Exploring the criticality hypothesis using programmable swarm robots with Vicsek-like interactions

Abstract

A widely mentioned but not experimentally confirmed view (known as the 'criticality hypothesis') argues that biological swarm systems gain optimal responsiveness to perturbations and information processing capabilities by operating near the critical state where an ordered-to-disordered state transition occurs. However, various factors can induce the ordered-disordered transition, and the explicit relationship between these factors and the criticality is still unclear.
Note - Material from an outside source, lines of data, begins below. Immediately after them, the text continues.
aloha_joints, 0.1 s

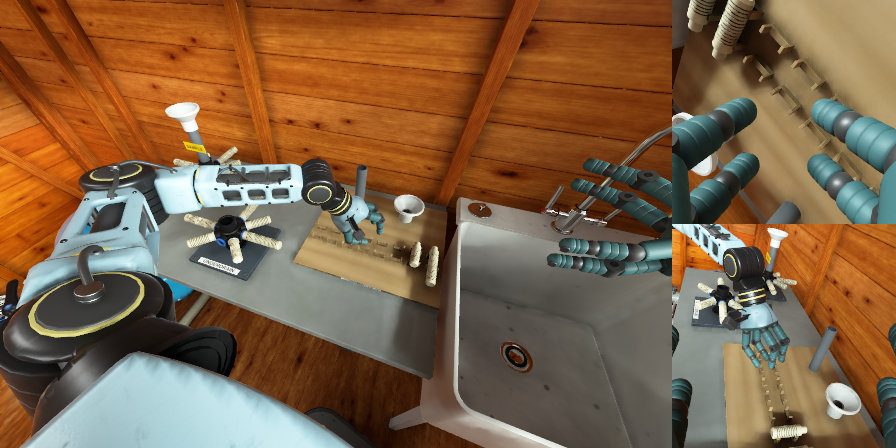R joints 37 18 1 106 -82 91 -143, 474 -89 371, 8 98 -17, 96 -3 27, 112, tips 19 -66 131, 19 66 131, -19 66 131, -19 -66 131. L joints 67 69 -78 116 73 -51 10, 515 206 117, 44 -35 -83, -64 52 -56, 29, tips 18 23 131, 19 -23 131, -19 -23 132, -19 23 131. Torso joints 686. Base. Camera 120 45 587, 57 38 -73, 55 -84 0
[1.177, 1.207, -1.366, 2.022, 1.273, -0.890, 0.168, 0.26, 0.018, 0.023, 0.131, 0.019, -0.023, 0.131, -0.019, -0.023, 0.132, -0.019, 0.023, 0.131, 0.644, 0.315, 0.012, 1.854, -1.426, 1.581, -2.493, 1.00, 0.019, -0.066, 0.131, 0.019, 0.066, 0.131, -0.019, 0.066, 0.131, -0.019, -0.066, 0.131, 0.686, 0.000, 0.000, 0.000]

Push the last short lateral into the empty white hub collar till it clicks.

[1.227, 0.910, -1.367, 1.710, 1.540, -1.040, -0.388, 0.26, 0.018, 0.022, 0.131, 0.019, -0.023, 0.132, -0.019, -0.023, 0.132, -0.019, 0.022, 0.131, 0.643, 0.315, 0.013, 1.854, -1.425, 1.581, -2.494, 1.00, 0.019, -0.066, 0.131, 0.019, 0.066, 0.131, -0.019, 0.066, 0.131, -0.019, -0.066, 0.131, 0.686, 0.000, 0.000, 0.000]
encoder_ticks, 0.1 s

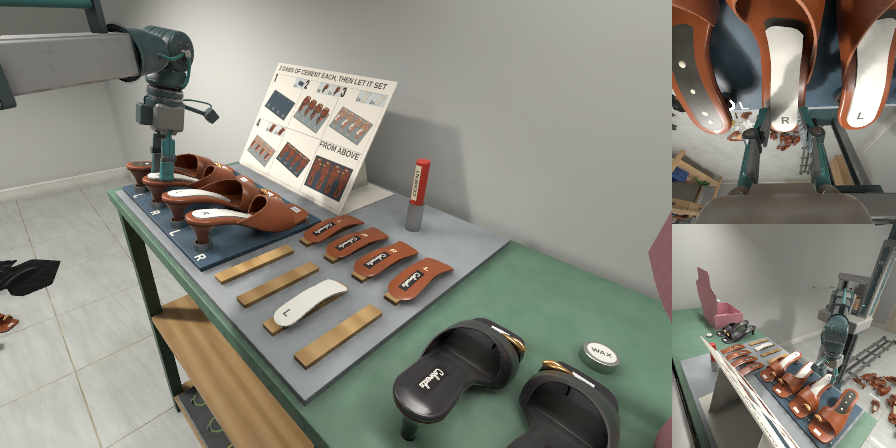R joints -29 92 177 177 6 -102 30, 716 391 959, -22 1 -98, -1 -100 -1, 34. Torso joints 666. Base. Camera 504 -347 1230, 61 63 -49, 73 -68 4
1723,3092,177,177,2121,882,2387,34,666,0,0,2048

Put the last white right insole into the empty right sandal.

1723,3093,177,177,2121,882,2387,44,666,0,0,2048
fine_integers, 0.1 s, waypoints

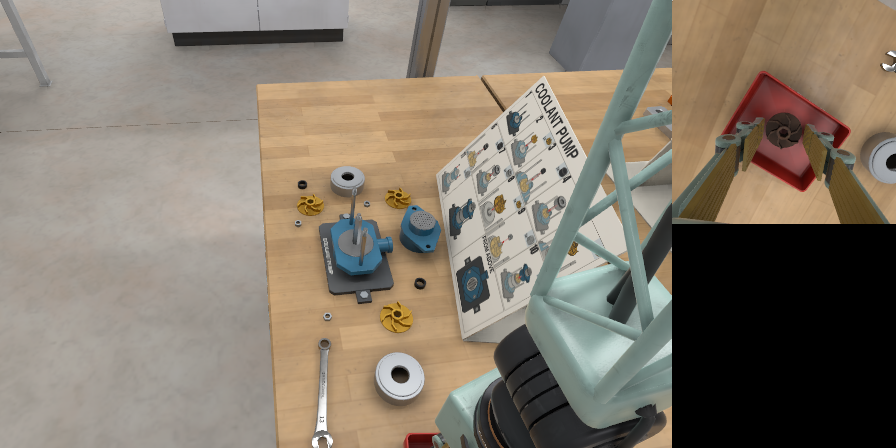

Here, we present an experimental validation for the criticality hypothesis by employing real programmable swarm-robotic systems (up to 50 robots) governed by Vicsek-like interactions, subject to time-varying stimulus-response and hazard avoidance. We find that (i) not all ordered-disordered motion transitions correspond to the functional advantages for groups; (ii) collective response of groups is maximized near the critical state induced by alignment weight or scale rather than noise and other non-alignment factors; and (iii) those non-alignment factors act to highlight the functional advantages of alignment-induced criticality. These results suggest that the adjustability of velocity or directional coupling between individuals plays an essential role in the acquisition of maximizing collective response by criticality. Our results contribute to understanding the adjustment strategies of animal interactions from a perspective of criticality and provide insights into the design and control of swarm robotics.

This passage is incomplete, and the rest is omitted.